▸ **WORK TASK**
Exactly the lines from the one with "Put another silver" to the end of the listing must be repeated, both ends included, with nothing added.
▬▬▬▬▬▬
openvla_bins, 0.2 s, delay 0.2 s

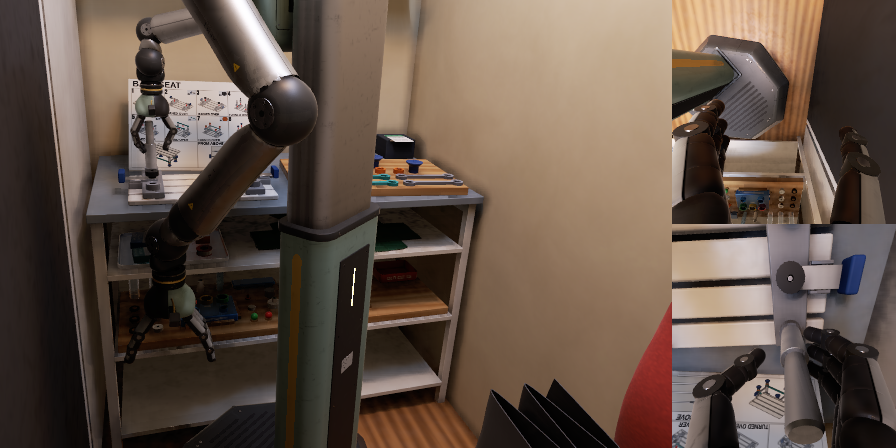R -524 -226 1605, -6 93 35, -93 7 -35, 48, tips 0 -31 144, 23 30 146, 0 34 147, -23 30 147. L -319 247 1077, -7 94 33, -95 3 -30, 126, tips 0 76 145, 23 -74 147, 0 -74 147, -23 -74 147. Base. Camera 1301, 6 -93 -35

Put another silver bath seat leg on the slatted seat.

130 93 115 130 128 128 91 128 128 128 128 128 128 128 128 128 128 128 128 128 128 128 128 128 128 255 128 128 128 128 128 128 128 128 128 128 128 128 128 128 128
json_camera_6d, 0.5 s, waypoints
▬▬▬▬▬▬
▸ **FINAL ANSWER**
Put another silver bath seat leg on the slatted seat.

130 93 115 130 128 128 91 128 128 128 128 128 128 128 128 128 128 128 128 128 128 128 128 128 128 255 128 128 128 128 128 128 128 128 128 128 128 128 128 128 128
json_camera_6d, 0.5 s, waypoints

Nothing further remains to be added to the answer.